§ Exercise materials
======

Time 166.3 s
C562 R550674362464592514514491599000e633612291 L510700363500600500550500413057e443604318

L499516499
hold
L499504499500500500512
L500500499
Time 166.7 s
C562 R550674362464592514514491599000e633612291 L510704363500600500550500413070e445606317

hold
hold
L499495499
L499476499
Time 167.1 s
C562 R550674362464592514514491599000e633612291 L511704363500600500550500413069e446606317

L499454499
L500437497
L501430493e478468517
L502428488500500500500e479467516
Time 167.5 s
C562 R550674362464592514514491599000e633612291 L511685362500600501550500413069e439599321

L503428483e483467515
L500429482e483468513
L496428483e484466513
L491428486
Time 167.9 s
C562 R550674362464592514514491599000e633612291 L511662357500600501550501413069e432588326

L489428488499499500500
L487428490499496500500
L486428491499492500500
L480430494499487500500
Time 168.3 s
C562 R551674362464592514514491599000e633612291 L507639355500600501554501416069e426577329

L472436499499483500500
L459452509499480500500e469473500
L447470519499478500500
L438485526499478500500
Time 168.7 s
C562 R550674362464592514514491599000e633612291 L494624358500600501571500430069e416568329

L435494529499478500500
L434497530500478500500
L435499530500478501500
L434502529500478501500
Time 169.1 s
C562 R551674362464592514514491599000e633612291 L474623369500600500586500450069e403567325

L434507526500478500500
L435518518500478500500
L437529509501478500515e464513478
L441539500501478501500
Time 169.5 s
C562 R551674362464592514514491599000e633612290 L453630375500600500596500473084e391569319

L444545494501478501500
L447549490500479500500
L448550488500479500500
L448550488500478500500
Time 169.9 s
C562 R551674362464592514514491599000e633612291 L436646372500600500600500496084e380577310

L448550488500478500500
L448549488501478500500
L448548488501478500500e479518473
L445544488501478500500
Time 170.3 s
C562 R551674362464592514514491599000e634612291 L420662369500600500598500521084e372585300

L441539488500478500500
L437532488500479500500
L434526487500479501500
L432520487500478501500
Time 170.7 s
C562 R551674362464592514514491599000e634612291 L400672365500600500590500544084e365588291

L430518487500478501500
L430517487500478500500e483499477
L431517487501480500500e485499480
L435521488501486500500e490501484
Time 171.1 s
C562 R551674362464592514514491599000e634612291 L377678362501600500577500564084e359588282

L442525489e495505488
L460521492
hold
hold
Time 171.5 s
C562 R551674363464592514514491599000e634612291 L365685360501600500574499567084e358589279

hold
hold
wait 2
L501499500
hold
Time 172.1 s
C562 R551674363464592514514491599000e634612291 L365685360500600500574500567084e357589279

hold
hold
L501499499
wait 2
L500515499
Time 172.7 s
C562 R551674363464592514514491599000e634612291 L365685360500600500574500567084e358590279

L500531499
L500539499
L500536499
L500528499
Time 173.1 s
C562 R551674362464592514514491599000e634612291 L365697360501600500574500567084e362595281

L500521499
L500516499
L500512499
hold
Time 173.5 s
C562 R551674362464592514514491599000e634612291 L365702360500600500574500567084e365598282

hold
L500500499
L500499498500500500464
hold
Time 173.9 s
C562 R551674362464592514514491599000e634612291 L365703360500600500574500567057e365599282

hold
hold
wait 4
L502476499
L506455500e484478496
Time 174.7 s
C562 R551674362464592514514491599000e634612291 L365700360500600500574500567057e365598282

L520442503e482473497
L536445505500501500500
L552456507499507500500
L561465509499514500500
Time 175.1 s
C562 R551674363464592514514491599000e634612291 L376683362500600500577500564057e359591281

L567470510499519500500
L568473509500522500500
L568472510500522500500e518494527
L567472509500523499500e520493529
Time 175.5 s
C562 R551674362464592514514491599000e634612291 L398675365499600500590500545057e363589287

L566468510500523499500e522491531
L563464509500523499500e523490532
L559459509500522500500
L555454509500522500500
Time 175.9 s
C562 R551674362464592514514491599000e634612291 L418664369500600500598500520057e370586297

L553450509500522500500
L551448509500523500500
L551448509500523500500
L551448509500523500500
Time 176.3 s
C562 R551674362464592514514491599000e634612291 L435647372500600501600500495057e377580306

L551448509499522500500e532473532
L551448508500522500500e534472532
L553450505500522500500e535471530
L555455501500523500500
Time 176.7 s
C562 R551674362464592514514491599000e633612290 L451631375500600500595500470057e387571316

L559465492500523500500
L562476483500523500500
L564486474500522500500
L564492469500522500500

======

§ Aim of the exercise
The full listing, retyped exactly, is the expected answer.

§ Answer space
Time 166.3 s
C562 R550674362464592514514491599000e633612291 L510700363500600500550500413057e443604318

L499516499
hold
L499504499500500500512
L500500499
Time 166.7 s
C562 R550674362464592514514491599000e633612291 L510704363500600500550500413070e445606317

hold
hold
L499495499
L499476499
Time 167.1 s
C562 R550674362464592514514491599000e633612291 L511704363500600500550500413069e446606317

L499454499
L500437497
L501430493e478468517
L502428488500500500500e479467516
Time 167.5 s
C562 R550674362464592514514491599000e633612291 L511685362500600501550500413069e439599321

L503428483e483467515
L500429482e483468513
L496428483e484466513
L491428486
Time 167.9 s
C562 R550674362464592514514491599000e633612291 L511662357500600501550501413069e432588326

L489428488499499500500
L487428490499496500500
L486428491499492500500
L480430494499487500500
Time 168.3 s
C562 R551674362464592514514491599000e633612291 L507639355500600501554501416069e426577329

L472436499499483500500
L459452509499480500500e469473500
L447470519499478500500
L438485526499478500500
Time 168.7 s
C562 R550674362464592514514491599000e633612291 L494624358500600501571500430069e416568329

L435494529499478500500
L434497530500478500500
L435499530500478501500
L434502529500478501500
Time 169.1 s
C562 R551674362464592514514491599000e633612291 L474623369500600500586500450069e403567325

L434507526500478500500
L435518518500478500500
L437529509501478500515e464513478
L441539500501478501500
Time 169.5 s
C562 R551674362464592514514491599000e633612290 L453630375500600500596500473084e391569319

L444545494501478501500
L447549490500479500500
L448550488500479500500
L448550488500478500500
Time 169.9 s
C562 R551674362464592514514491599000e633612291 L436646372500600500600500496084e380577310

L448550488500478500500
L448549488501478500500
L448548488501478500500e479518473
L445544488501478500500
Time 170.3 s
C562 R551674362464592514514491599000e634612291 L420662369500600500598500521084e372585300

L441539488500478500500
L437532488500479500500
L434526487500479501500
L432520487500478501500
Time 170.7 s
C562 R551674362464592514514491599000e634612291 L400672365500600500590500544084e365588291

L430518487500478501500
L430517487500478500500e483499477
L431517487501480500500e485499480
L435521488501486500500e490501484
Time 171.1 s
C562 R551674362464592514514491599000e634612291 L377678362501600500577500564084e359588282

L442525489e495505488
L460521492
hold
hold
Time 171.5 s
C562 R551674363464592514514491599000e634612291 L365685360501600500574499567084e358589279

hold
hold
wait 2
L501499500
hold
Time 172.1 s
C562 R551674363464592514514491599000e634612291 L365685360500600500574500567084e357589279

hold
hold
L501499499
wait 2
L500515499
Time 172.7 s
C562 R551674363464592514514491599000e634612291 L365685360500600500574500567084e358590279

L500531499
L500539499
L500536499
L500528499
Time 173.1 s
C562 R551674362464592514514491599000e634612291 L365697360501600500574500567084e362595281

L500521499
L500516499
L500512499
hold
Time 173.5 s
C562 R551674362464592514514491599000e634612291 L365702360500600500574500567084e365598282

hold
L500500499
L500499498500500500464
hold
Time 173.9 s
C562 R551674362464592514514491599000e634612291 L365703360500600500574500567057e365599282

hold
hold
wait 4
L502476499
L506455500e484478496
Time 174.7 s
C562 R551674362464592514514491599000e634612291 L365700360500600500574500567057e365598282

L520442503e482473497
L536445505500501500500
L552456507499507500500
L561465509499514500500
Time 175.1 s
C562 R551674363464592514514491599000e634612291 L376683362500600500577500564057e359591281

L567470510499519500500
L568473509500522500500
L568472510500522500500e518494527
L567472509500523499500e520493529
Time 175.5 s
C562 R551674362464592514514491599000e634612291 L398675365499600500590500545057e363589287

L566468510500523499500e522491531
L563464509500523499500e523490532
L559459509500522500500
L555454509500522500500
Time 175.9 s
C562 R551674362464592514514491599000e634612291 L418664369500600500598500520057e370586297

L553450509500522500500
L551448509500523500500
L551448509500523500500
L551448509500523500500
Time 176.3 s
C562 R551674362464592514514491599000e634612291 L435647372500600501600500495057e377580306

L551448509499522500500e532473532
L551448508500522500500e534472532
L553450505500522500500e535471530
L555455501500523500500
Time 176.7 s
C562 R551674362464592514514491599000e633612290 L451631375500600500595500470057e387571316

L559465492500523500500
L562476483500523500500
L564486474500522500500
L564492469500522500500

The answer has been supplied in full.